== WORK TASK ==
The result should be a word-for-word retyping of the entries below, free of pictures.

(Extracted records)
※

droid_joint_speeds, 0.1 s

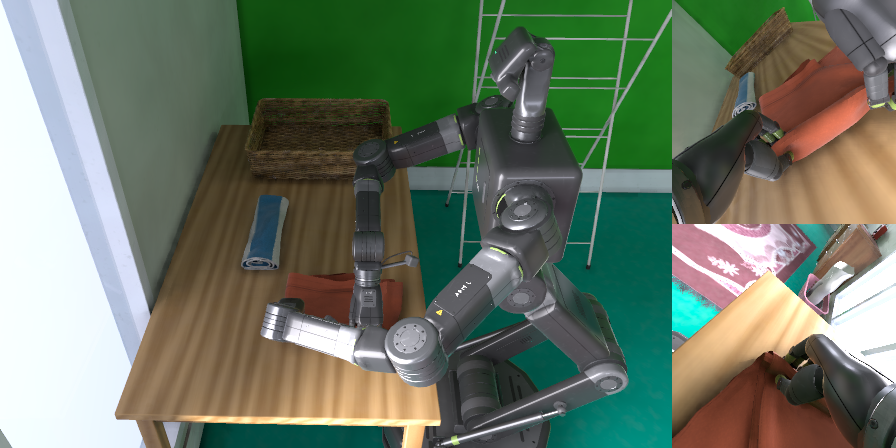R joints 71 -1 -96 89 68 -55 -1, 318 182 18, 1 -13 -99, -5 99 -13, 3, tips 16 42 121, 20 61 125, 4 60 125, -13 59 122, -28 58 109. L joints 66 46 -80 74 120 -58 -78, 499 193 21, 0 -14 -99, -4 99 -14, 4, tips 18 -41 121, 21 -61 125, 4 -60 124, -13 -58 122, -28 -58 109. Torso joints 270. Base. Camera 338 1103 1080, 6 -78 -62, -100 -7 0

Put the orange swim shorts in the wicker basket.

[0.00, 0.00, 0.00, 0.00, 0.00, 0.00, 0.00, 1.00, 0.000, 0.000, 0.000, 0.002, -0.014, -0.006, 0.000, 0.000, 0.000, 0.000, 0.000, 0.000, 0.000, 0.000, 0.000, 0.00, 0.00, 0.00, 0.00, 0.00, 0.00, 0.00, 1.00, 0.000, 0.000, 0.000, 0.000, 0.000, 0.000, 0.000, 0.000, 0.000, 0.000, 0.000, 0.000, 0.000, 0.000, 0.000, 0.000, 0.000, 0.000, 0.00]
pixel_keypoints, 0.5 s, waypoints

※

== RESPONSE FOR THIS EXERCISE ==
droid_joint_speeds, 0.1 s

R joints 71 -1 -96 89 68 -55 -1, 318 182 18, 1 -13 -99, -5 99 -13, 3, tips 16 42 121, 20 61 125, 4 60 125, -13 59 122, -28 58 109. L joints 66 46 -80 74 120 -58 -78, 499 193 21, 0 -14 -99, -4 99 -14, 4, tips 18 -41 121, 21 -61 125, 4 -60 124, -13 -58 122, -28 -58 109. Torso joints 270. Base. Camera 338 1103 1080, 6 -78 -62, -100 -7 0

Put the orange swim shorts in the wicker basket.

[0.00, 0.00, 0.00, 0.00, 0.00, 0.00, 0.00, 1.00, 0.000, 0.000, 0.000, 0.002, -0.014, -0.006, 0.000, 0.000, 0.000, 0.000, 0.000, 0.000, 0.000, 0.000, 0.000, 0.00, 0.00, 0.00, 0.00, 0.00, 0.00, 0.00, 1.00, 0.000, 0.000, 0.000, 0.000, 0.000, 0.000, 0.000, 0.000, 0.000, 0.000, 0.000, 0.000, 0.000, 0.000, 0.000, 0.000, 0.000, 0.000, 0.00]
pixel_keypoints, 0.5 s, waypoints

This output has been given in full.